DOP Denominazione di Origine Protetta è un marchio di tutela giuridica della denominazione di un prodotto che viene attribuita in base a caratteristiche qualitative che dipendono essenzialmente dal territorio di provenienza. Ad esempio, fattori naturali o umani, quali clima, caratteristiche del suolo, artigianalità, tecniche di produzione, combinati insieme, creano un prodotto inimitabile che può essere ottenibile soltanto in un’area geografica delimitata.

IGP –  Indicazione Geografica Protetta o Indicazione di Origine Protetta è un marchio di tutela giuridica della indicazione geografica attribuita a quei prodotti che hanno determinate qualità, una reputazione o determinate caratteristiche dovute all’origine geografica e la cui produzione e/o lavorazione avvengono in un’area geografica determinata

La differenza tra i due sta nel fatto che il marchio DOP è attribuito solo a quei prodotti che di fatto sono realizzati e commercializzati nel territorio riconosciuto. In Italia si contano 400 vini e 160 prodotti registrati, come la Mozzarella di Bufala Campana o l’Aceto Balsamico di Modena.
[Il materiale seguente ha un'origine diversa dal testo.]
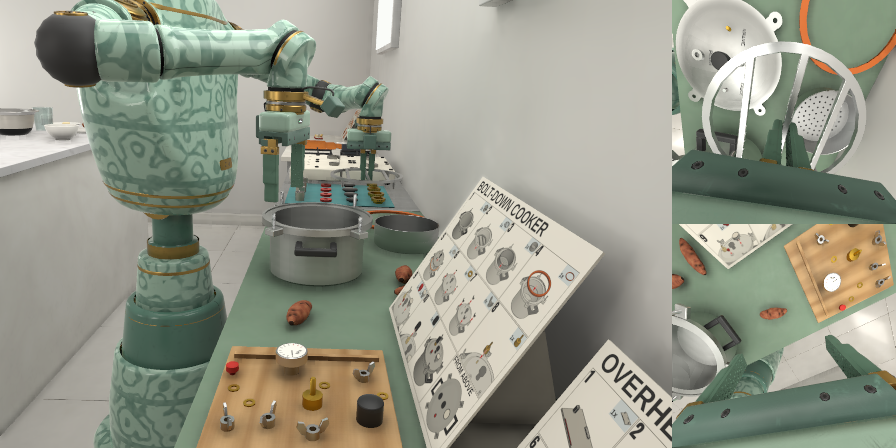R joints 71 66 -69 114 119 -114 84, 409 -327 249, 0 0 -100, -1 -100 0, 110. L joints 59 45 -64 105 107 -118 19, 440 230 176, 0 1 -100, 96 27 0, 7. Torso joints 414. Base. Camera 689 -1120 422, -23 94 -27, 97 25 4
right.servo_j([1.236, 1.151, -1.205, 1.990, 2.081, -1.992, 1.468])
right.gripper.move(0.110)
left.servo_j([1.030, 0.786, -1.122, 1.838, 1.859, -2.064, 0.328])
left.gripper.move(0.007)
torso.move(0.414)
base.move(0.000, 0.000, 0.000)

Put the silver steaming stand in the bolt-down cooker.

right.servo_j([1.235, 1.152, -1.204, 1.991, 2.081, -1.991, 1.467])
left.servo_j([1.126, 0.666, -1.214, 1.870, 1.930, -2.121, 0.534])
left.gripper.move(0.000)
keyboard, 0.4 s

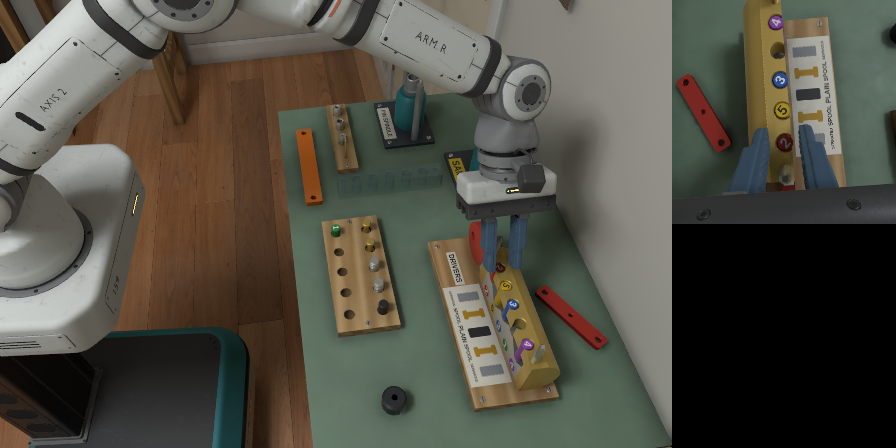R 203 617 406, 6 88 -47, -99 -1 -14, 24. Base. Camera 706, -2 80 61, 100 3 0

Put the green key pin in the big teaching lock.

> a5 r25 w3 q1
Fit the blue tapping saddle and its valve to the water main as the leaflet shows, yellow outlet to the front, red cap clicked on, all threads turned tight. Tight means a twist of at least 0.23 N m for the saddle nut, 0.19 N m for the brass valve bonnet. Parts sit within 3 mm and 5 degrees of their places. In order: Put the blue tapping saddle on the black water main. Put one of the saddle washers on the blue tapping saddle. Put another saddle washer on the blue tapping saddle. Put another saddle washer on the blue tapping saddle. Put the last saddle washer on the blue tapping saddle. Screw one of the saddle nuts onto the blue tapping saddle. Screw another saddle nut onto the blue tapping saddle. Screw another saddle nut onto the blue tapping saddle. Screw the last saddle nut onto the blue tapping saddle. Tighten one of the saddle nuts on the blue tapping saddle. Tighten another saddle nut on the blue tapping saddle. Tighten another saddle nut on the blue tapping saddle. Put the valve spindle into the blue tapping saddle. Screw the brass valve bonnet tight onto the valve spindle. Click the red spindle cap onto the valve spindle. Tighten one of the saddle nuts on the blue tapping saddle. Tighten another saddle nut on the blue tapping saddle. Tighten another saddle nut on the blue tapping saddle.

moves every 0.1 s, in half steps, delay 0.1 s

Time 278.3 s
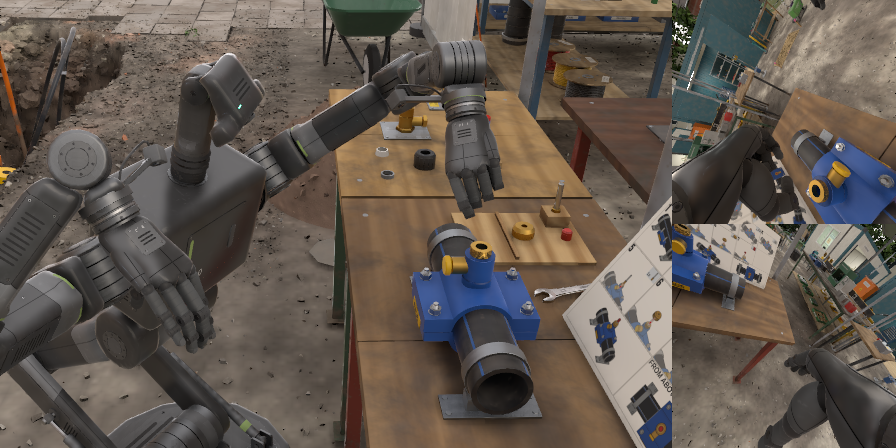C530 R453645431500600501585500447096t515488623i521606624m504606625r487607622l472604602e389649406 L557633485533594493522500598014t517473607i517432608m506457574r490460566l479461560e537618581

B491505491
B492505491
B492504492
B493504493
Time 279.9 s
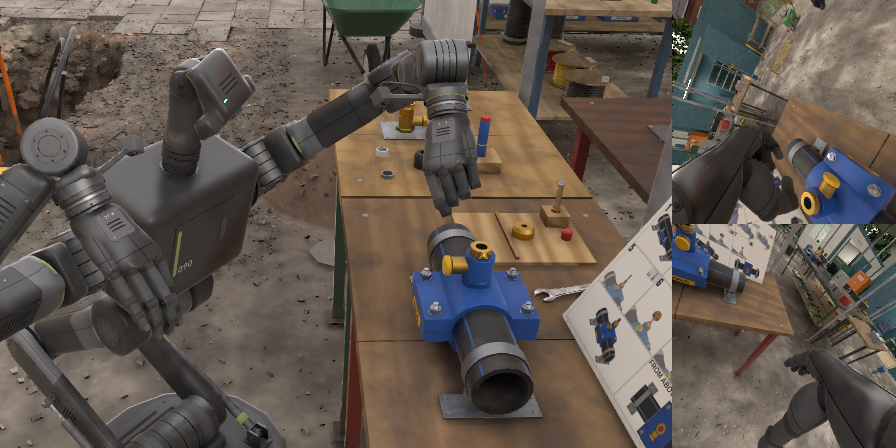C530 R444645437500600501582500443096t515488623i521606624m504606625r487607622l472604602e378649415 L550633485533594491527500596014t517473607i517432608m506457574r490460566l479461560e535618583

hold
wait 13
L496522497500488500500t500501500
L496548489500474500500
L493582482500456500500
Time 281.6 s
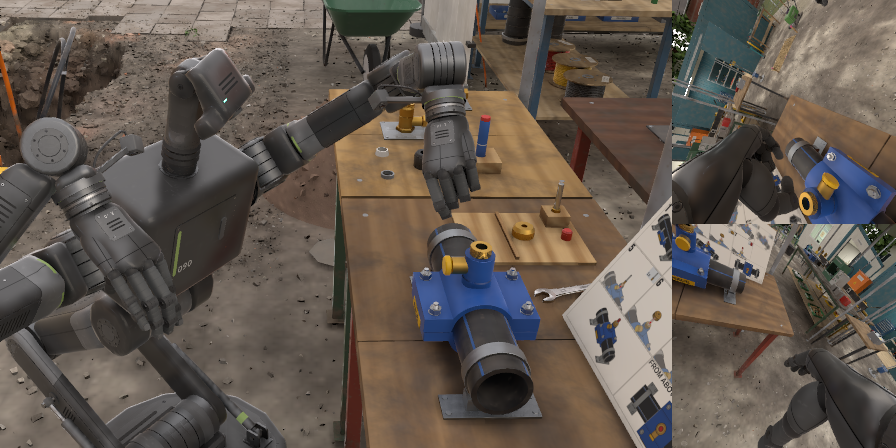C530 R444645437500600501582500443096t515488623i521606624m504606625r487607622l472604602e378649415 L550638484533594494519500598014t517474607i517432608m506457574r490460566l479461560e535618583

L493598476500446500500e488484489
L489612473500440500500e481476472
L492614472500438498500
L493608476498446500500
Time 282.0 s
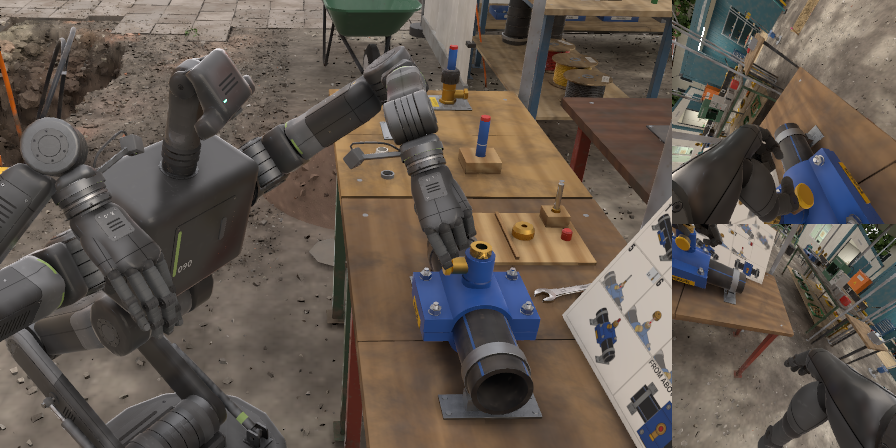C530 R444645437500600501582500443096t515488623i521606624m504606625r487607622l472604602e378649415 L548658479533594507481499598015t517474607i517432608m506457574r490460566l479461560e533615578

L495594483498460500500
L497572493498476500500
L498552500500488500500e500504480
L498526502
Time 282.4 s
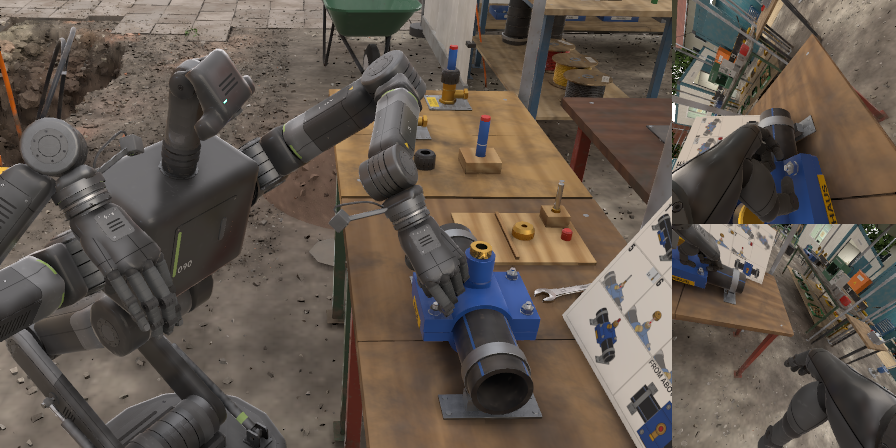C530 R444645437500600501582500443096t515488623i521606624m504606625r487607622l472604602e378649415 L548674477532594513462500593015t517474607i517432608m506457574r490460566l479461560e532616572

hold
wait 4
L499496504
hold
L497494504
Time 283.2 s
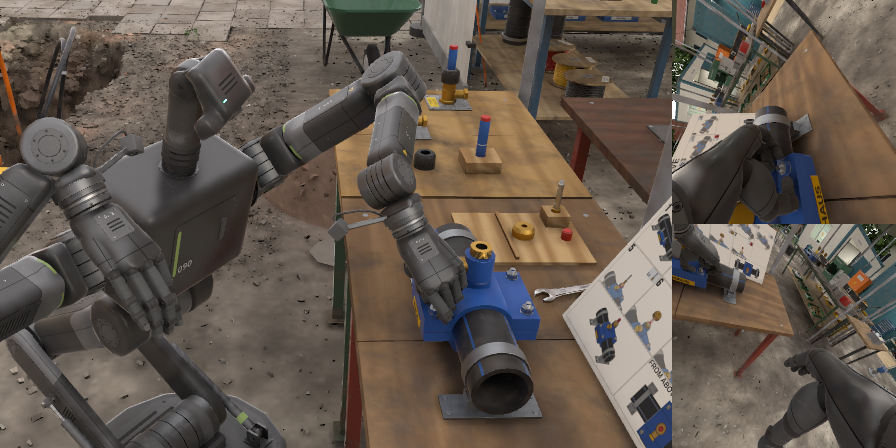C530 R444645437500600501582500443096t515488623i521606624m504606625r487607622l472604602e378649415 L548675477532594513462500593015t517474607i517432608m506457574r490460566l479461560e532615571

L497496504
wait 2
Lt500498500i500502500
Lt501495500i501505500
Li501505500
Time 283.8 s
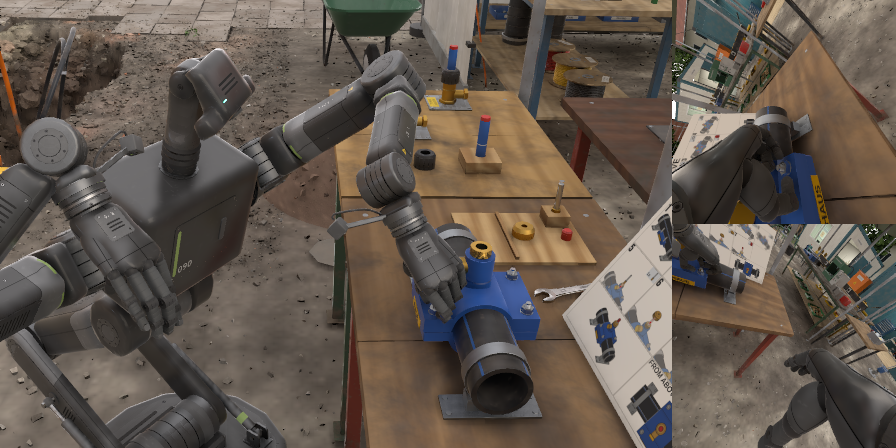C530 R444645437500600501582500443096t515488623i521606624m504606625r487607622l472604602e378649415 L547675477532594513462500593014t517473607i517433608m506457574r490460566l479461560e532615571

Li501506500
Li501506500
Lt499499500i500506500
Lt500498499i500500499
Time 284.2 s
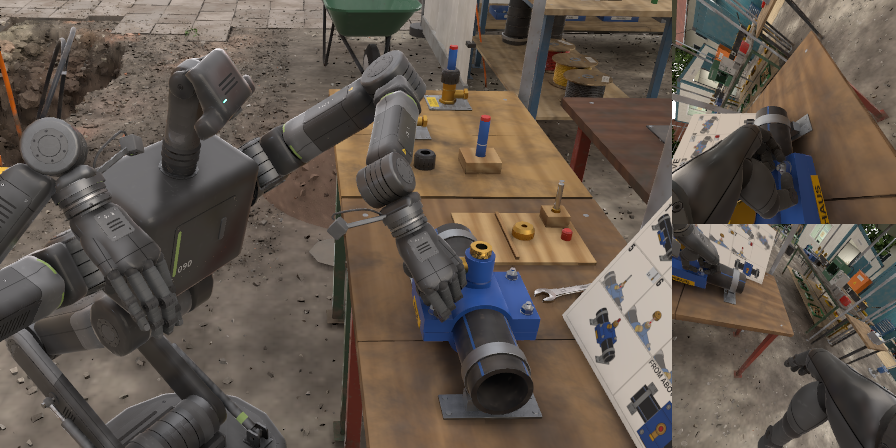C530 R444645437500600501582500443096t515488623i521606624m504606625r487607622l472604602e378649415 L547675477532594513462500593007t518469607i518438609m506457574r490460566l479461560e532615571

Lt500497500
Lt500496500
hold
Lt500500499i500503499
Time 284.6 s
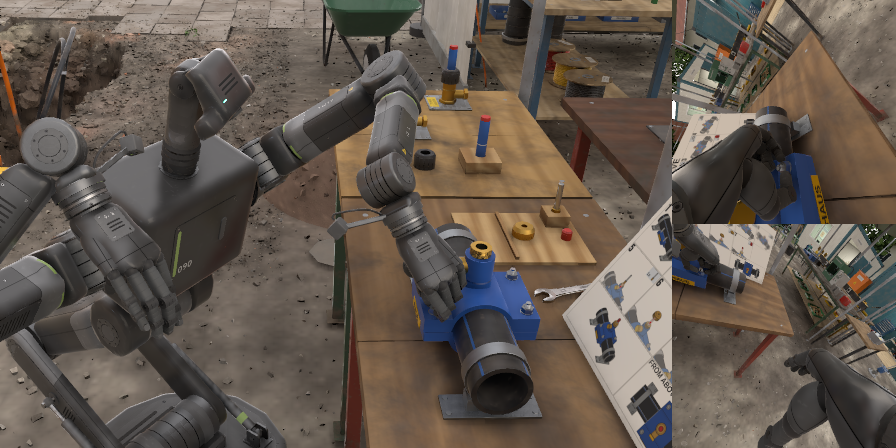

Dal 2010 la denominazione DOP ha inglobato la storica sigla DOC, secondo disposizione europea, prima utilizzata soprattutto per vini prodotti in aree geografiche di piccole o medie dimensioni con caratteristiche peculiari del vitigno o dei metodi di produzione.

Mentre il marchio IGP è attribuito a quei prodotti non necessariamente realizzati con materie prime del luogo, purché esse consentano di ottenere un prodotto corrispondente ai requisiti riconosciuti dalla sigla, ad esempio il Limone di Sorrento o il Carciofo di Paestum. In totale i prodotti alimentari italiani con tale marchio sono 116 a cui si aggiungono 118 vini, che possono in alternativa utilizzare la sigla IGT, dal 2010 inglobata nel marchio IGP.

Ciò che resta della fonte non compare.